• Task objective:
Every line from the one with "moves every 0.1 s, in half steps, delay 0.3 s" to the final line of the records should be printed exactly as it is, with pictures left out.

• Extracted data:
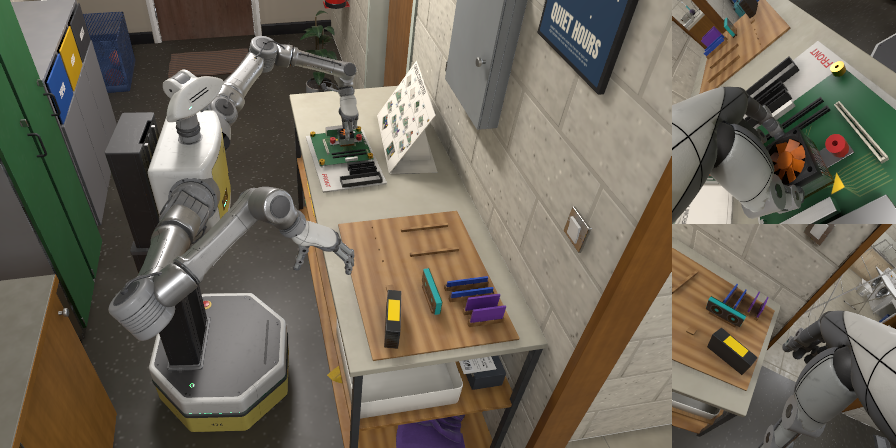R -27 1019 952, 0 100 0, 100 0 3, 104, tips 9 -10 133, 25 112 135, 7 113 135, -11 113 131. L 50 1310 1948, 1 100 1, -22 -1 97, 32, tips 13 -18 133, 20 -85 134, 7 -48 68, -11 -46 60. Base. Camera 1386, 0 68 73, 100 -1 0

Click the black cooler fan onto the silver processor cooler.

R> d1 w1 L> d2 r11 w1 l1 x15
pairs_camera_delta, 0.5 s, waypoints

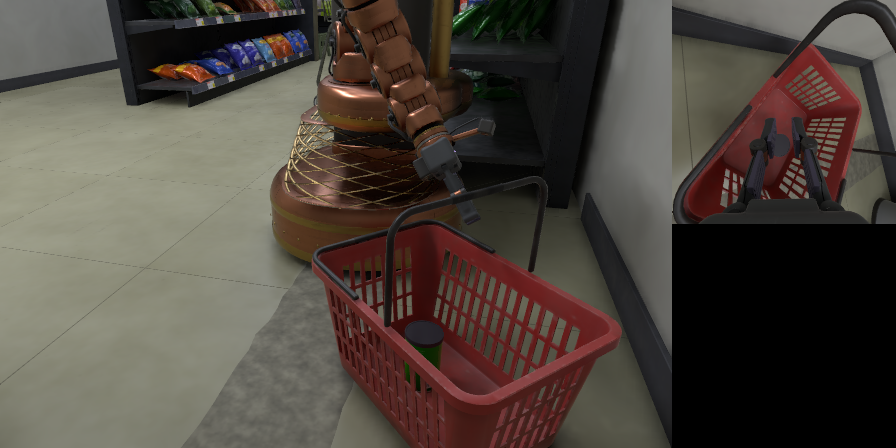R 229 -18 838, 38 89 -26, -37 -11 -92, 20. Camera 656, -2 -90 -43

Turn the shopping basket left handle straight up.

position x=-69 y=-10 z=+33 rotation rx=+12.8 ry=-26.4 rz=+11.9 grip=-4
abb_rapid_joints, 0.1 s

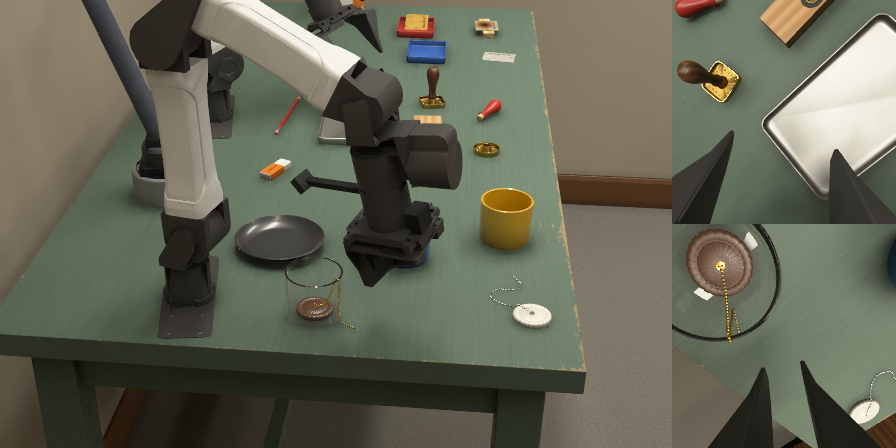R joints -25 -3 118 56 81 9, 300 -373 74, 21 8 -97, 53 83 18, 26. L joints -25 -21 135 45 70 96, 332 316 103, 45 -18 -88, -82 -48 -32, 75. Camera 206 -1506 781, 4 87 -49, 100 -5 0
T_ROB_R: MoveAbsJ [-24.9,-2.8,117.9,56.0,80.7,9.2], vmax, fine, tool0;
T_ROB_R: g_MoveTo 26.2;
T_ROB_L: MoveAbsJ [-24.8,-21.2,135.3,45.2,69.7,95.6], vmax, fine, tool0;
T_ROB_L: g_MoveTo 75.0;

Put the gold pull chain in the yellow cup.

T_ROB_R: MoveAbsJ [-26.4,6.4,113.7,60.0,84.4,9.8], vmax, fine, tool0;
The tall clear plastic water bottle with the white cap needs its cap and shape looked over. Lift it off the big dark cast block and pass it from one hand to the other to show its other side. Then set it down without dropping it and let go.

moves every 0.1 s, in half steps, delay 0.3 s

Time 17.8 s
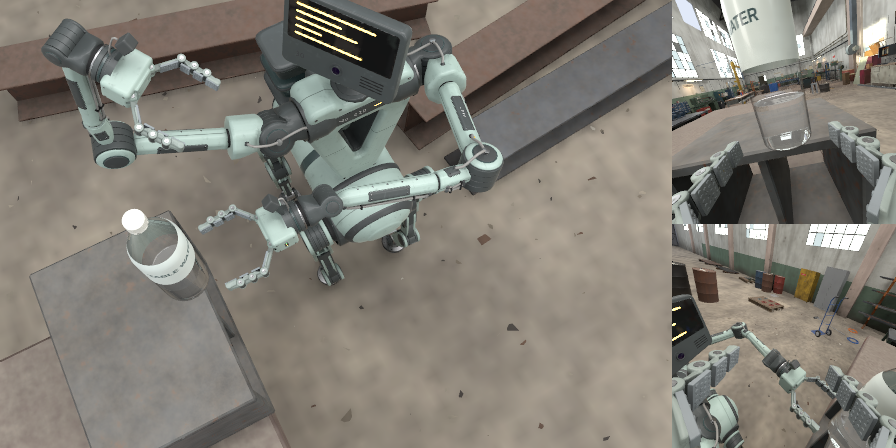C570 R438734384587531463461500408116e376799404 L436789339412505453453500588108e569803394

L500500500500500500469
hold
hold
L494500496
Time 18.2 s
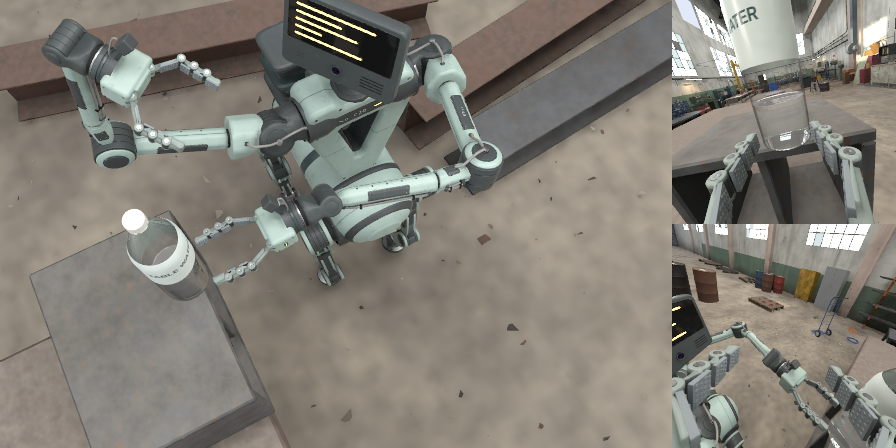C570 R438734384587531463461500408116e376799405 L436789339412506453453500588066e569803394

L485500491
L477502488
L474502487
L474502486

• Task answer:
moves every 0.1 s, in half steps, delay 0.3 s

Time 17.8 s
C570 R438734384587531463461500408116e376799404 L436789339412505453453500588108e569803394

L500500500500500500469
hold
hold
L494500496
Time 18.2 s
C570 R438734384587531463461500408116e376799405 L436789339412506453453500588066e569803394

L485500491
L477502488
L474502487
L474502486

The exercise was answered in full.